The coronavirus pandemic has revealed startling deficiencies in many companies’ sourcing strategy and supply chains. Supermarkets were unable restock their shelves when demand for home basics like peanut butter and toilet paper surged [1]. Healthcare providers could not get adequate supplies of PPE and ventilators as the COVID-19 caseload increased and distributors and manufacturers struggled to find supplies, ramp up manufacturing, bring on sub-contractors, and source materials from alternative vendors.

For some companies and their customers, it was a sobering experience to see how lack of visibility and contingency plans [2], lean/just-in-time inventories, inflexible and highly concentrated factories, and overseas suppliers and manufacturers, particularly in China, exacerbated a supply crisis.
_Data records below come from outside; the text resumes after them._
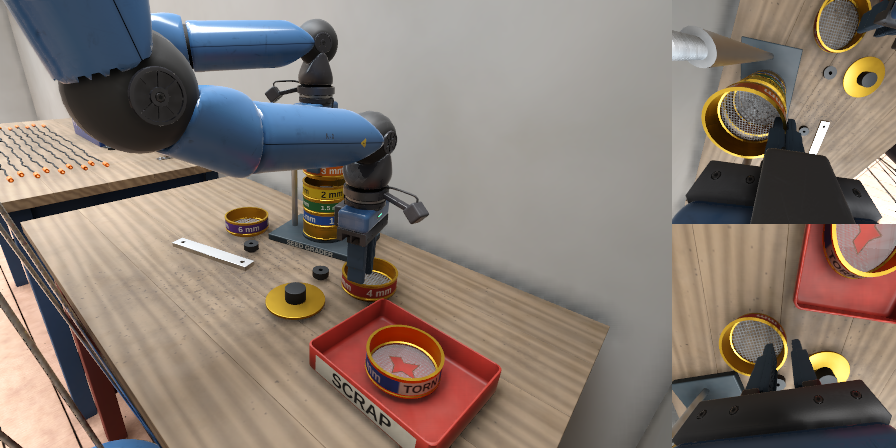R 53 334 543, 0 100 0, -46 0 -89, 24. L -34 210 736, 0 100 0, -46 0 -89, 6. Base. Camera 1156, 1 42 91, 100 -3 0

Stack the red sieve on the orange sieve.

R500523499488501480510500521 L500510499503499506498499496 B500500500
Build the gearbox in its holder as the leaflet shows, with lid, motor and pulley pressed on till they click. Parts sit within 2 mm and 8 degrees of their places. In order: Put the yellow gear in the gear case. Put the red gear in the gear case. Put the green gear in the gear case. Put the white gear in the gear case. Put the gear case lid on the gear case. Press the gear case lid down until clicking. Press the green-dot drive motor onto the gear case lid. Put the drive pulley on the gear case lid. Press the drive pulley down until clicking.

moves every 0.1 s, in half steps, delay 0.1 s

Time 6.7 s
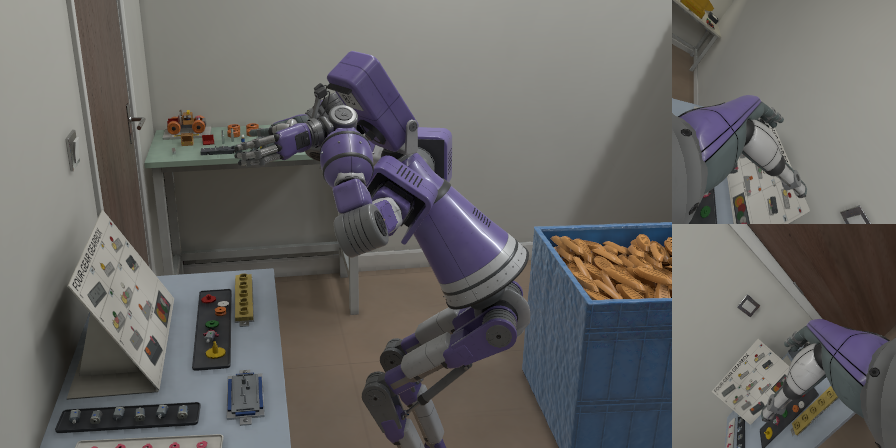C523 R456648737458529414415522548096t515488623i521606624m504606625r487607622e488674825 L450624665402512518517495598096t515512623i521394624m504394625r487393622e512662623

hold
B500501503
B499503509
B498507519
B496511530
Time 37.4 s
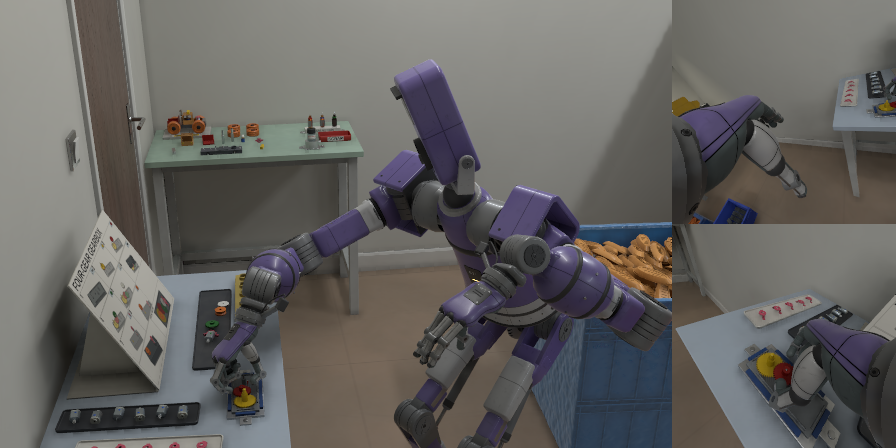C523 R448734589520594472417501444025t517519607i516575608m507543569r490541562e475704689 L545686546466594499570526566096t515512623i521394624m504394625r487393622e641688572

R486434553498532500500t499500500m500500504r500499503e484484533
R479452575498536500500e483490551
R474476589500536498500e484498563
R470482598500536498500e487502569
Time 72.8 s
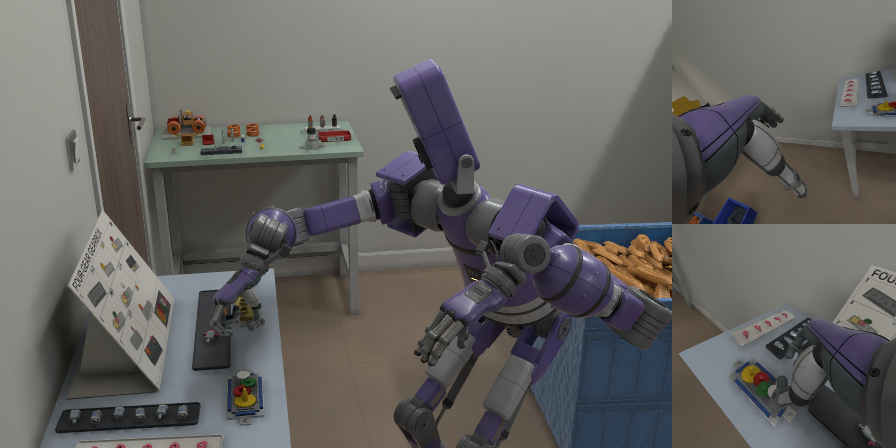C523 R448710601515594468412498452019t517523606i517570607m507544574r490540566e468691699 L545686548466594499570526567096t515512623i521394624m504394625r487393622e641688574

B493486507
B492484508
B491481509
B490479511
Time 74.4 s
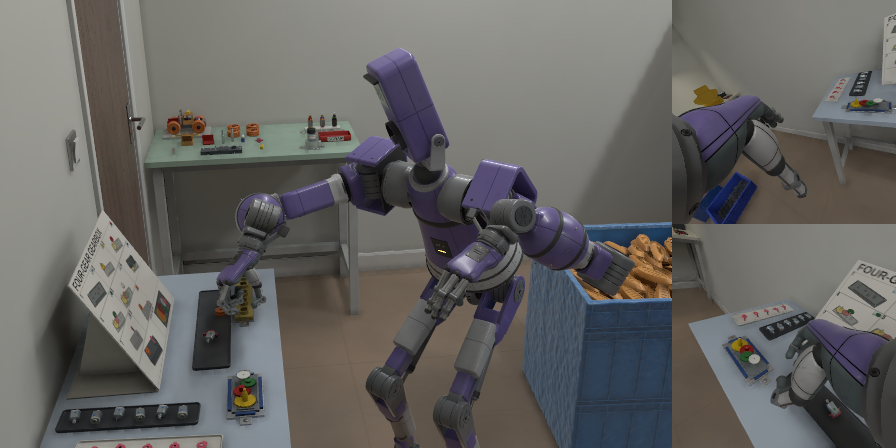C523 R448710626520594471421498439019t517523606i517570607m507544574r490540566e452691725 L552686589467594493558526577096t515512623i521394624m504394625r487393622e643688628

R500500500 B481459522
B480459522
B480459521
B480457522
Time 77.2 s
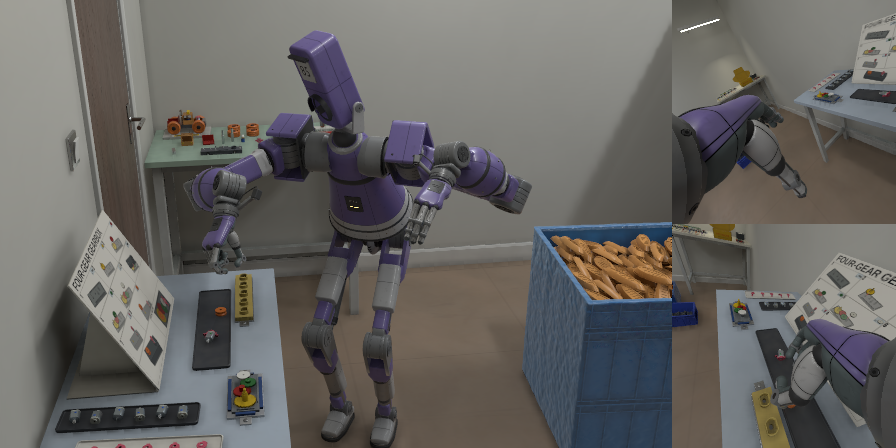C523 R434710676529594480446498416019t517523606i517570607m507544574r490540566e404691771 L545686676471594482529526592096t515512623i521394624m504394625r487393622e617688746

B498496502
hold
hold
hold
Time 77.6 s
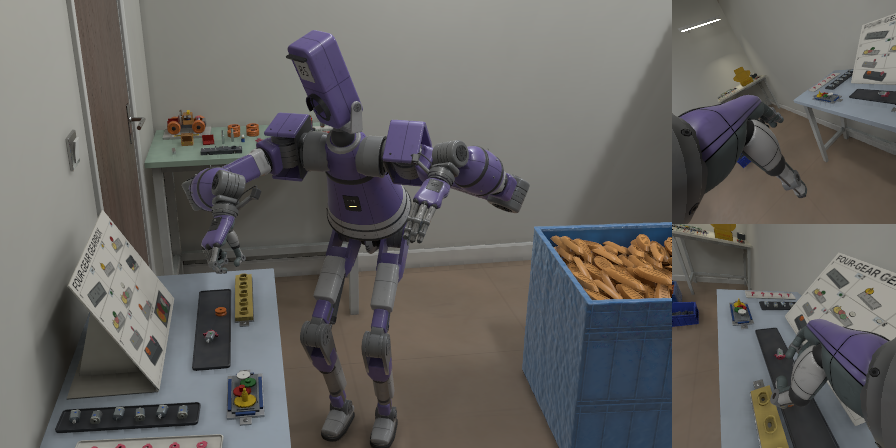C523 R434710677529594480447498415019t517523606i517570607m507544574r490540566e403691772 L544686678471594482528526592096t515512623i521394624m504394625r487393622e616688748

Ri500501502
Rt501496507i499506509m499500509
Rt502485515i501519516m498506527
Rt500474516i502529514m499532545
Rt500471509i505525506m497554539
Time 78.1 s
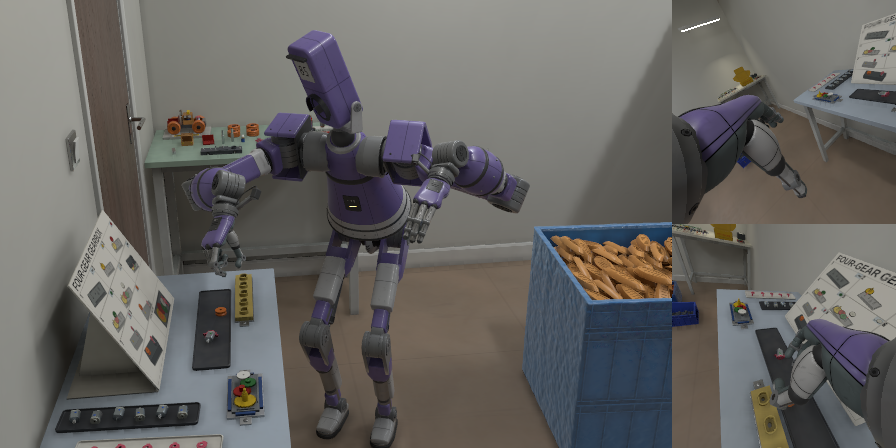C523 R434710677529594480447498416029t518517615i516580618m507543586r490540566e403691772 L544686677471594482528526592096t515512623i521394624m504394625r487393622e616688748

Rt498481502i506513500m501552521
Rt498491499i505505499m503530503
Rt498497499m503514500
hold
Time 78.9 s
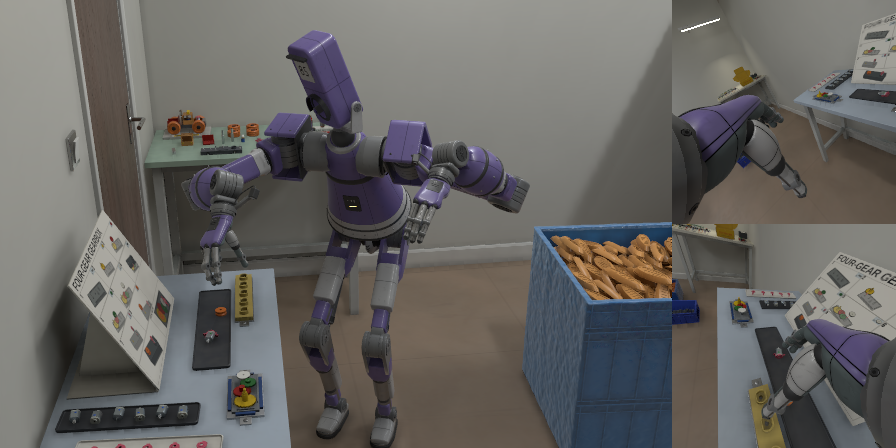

Even in normal times, purchased inputs may constitute most of product cost and sourcing strategy can make or break the supply chain.

In this Brief, we present a sourcing strategy diagnostic framework. It can help you prepare a better sourcing strategy whether or not you’ve experienced a shock. The framework entails five modules. The objective within each is to baseline current practices, performance, and capabilities (people, process and systems), and to identify improvement opportunities.

Sourcing strategy evaluation – five diagnostic modules

  1. Spend & Supplier Profile

The diagnostic begins with the most fundamental information: what are you buying and from whom? Typical questions include:

  • How much is being spent? For what? In which business unit?
  • What is each supplier’s share of the spend? What share are we of the supplier’s business?
  • What is the nature of the relationship?
  • Are supplier contracts in place? What is the mix of contract vs spot buying?
  • What are the service level agreements (SLAs) by supplier and commodity?
  • What is the process for renewing contracts and bringing in new suppliers?
  • How are the buying practices and pricing terms aligned?
  1. Supplier Performance Scorecard

The supplier scorecard measures absolute performance and performance relative to internal targets and external benchmarks. While product quality and order fulfillment metrics are the most common measures, increasingly scorecards track compliance to trade rules, strategic material regulations, data privacy, security, safety, environmental, sustainability and other corporate social responsibility policies and goals.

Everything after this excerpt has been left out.